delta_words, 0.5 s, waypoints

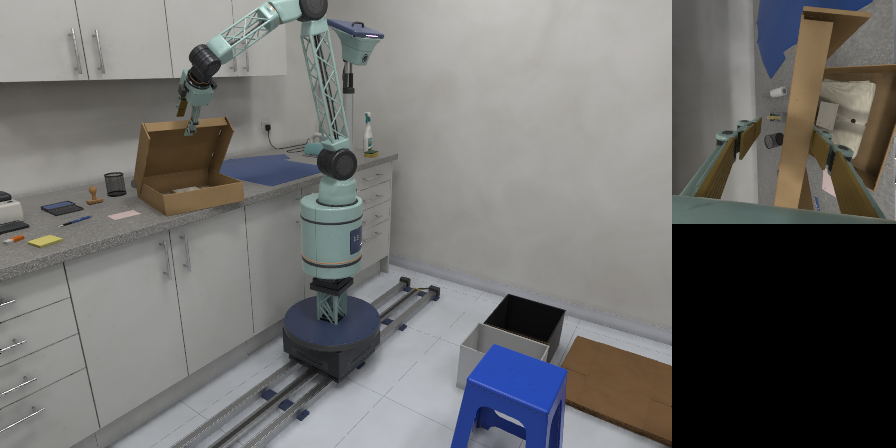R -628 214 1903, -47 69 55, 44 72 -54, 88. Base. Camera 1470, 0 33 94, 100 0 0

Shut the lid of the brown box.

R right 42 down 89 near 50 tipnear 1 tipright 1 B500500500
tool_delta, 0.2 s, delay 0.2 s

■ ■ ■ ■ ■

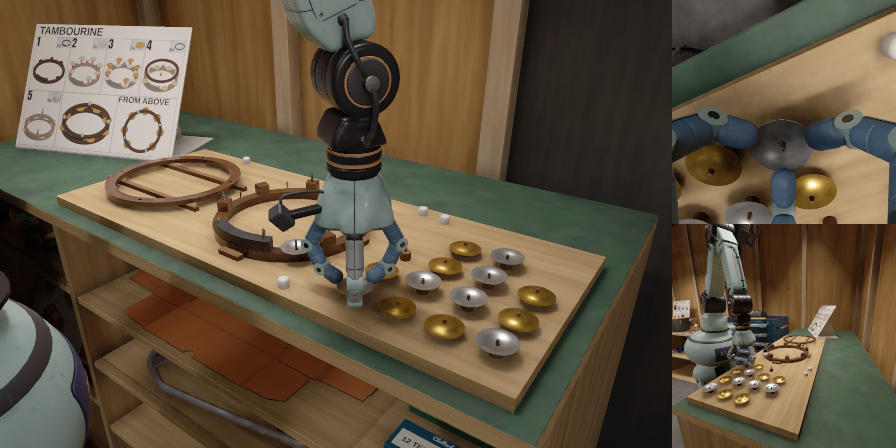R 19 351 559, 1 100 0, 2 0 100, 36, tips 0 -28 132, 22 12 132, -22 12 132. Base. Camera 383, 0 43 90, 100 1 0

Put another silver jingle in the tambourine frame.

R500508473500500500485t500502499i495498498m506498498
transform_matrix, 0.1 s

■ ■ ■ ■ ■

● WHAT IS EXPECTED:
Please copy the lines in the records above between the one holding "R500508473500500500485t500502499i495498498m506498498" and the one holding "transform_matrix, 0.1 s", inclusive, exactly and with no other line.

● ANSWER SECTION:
R500508473500500500485t500502499i495498498m506498498
transform_matrix, 0.1 s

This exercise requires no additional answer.